Pediatric Oncology Branch, Center for Cancer Research, National Cancer Institute, Bethesda, MD 20892, USA.
Dis Model Mech. 2022 Feb 1;15(2). doi: 10.1242/dmm.049107. Epub 2022 Feb 18.
The RASopathies are a group of disorders caused by a germline mutation in one of the genes encoding a component of the RAS/MAPK pathway. These disorders, including neurofibromatosis type 1, Noonan syndrome, cardiofaciocutaneous syndrome, Costello syndrome and Legius syndrome, among others, have overlapping clinical features due to RAS/MAPK dysfunction. Although several of the RASopathies are very rare, collectively, these disorders are relatively common. In this Review, we discuss the pathogenesis of the RASopathy-associated genetic variants and the knowledge gained about RAS/MAPK signaling that resulted from studying RASopathies. We also describe the cell and animal models of the RASopathies and explore emerging RASopathy genes. Preclinical and clinical experiences with targeted agents as therapeutics for RASopathies are also discussed. Finally, we review how the recently developed drugs targeting RAS/MAPK-driven malignancies, such as inhibitors of RAS activation, direct RAS inhibitors and RAS/MAPK pathway inhibitors, might be leveraged for patients with RASopathies.
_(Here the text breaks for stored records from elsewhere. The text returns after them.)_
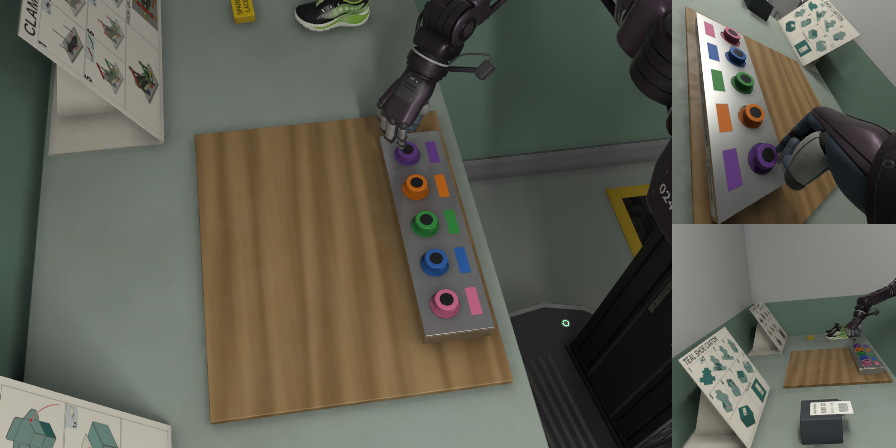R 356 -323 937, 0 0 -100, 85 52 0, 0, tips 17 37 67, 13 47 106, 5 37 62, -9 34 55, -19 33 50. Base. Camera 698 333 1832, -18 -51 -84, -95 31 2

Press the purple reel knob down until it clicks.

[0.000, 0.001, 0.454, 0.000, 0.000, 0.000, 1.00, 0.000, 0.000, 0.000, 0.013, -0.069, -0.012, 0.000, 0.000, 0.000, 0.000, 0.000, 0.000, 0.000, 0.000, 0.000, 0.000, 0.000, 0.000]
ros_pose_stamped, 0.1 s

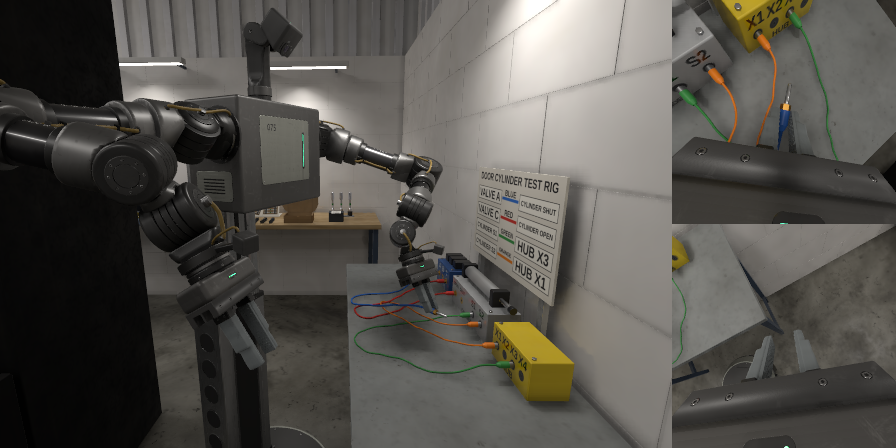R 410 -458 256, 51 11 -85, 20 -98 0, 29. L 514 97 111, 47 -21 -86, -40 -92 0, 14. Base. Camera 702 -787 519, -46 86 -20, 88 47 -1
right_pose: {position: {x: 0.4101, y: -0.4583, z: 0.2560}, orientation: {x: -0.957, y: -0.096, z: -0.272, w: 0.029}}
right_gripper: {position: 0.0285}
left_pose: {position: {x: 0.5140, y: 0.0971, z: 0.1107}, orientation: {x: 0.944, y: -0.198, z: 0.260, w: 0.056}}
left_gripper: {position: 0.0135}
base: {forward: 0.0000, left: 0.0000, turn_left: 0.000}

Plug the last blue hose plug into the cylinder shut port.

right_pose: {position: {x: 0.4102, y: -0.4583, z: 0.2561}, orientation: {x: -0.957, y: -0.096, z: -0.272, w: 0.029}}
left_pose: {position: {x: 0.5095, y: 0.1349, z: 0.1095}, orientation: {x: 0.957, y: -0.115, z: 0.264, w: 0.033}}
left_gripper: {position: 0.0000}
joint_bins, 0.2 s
RAS 病是一组由 RAS/MAPK 通路组成部分的基因种系突变引起的疾病。这些疾病包括神经纤维瘤病 1 型、努南综合征、心面肩发育不良综合征、Costello 综合征和 Legius 综合征等,由于 RAS/MAPK 功能障碍,它们具有重叠的临床特征。虽然几种 RAS 病非常罕见,但总的来说,这些疾病相对常见。在这篇综述中,我们讨论了与 RAS 病相关的遗传变异的发病机制,以及通过研究 RAS 病获得的关于 RAS/MAPK 信号的知识。我们还描述了 RAS 病的细胞和动物模型,并探讨了新兴的 RAS 病基因。还讨论了针对 RAS 病的靶向药物作为治疗方法的临床前和临床经验,最后,我们综述了最近开发的针对 RAS/MAPK 驱动的恶性肿瘤的药物(如 RAS 激活抑制剂、直接 RAS 抑制剂和 RAS/MAPK 通路抑制剂)如何用于 RAS 病患者。